With regard to the mathematical analysis of the models, our coarse-grained velocities, diffusivities, and detachment rates within each attachment state reported in Section 4 involve more complex formulas as we have attempted to explicitly model force dependence of the dynamics. This accounting for the effects of the spatial distribution of the motors also is shown in Subsection 4.3.1 to lead to jump contributions of the effective cargo position, with generically nonzero means, when motors attach and detach and the cargo adjusts to the new statistical quasi-equilibrium. Effective velocity is computed in [31] through renewal-reward asymptotics applied to a long time over which the cargo is allowed to go through periods of having no motors attached to the microtubule; the results can be renormalized in the usual way to estimate the average velocity while attached. We have eschewed this setup of allowing reattachment from a completely detached state because it does not allow for a computation of effective diffusivity during a run in which the cargo is attached to a microtubule in the same way it does for effective velocity. Rather we contemplated two asymptotic idealizations of experiments or simulations which terminate when the cargo disassociates from a microtubule: a large ensemble of runs, or a collection of runs which are censored to be sufficiently long. Either setup permits the computation of effective velocity and effective diffusivity through a law of large numbers, based on the random increments of time and cargo displacement during a regeneration cycle of detachment and reattachment to the fully attached state, terminated by a cycle of complete detachment. The effective velocity and diffusivity differ somewhat when computed under the two setups, primarily because the terminal cycle of complete detachment is treated as negligible when only long runs are considered. For homogenous ensembles, as shown in Corollary 1, the effective velocities are in fact identical and the effective diffusivities rigorously close. For kinesin-1/kinesin-2 ensembles, the predictions of effective velocity and effective diffusivity are found in Tables 3 and 4 to differ under the two scenarios by only a few percent in almost all cases.

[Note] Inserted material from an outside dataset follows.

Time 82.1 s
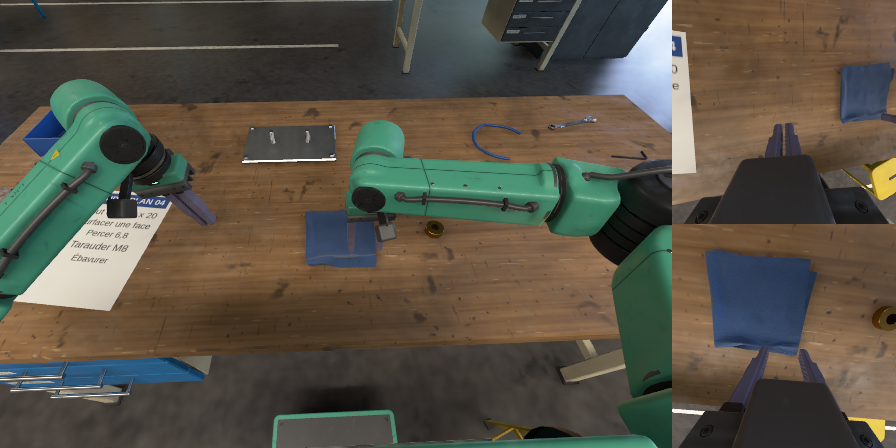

7.2. Conceptual Findings from Mathematical Results
Inspection of the effective transport formulas presented in Sections 4 and 5 shows (once redimensionalized) that they do not depend on the friction coefficients γ and for the cargo and detached motor dynamics, respectively. These coefficients only need to be small enough that the cargo and detached motor dynamics are indeed fast relative to the attached motor dynamics so that our separation of scales arguments are valid; then their precise values are not relevant. On the other hand, the properties of the motor velocities and diffusivities while attached play clear roles in the determination of associated statistics for two motor systems. The tether spring constant κ(i) plays an important role in setting the force scale of thermal fluctuations , whose ratio to stall force (in the nondimensional parameter s(i)) and to detachment force scale (in the nondimensional parameter u(i)) potentially significantly affect the effective velocities and diffusivities within states (Subsection 4.2), as well as the effective detachment rates (Subsection 4.3.1). Moreover the magnitude of the jumps of the cargo tracking variable at detachment (Subsection 4.3.2) and attachment events (Subsubsection 4.3.3) is also sensitive to the value of the tether spring constant.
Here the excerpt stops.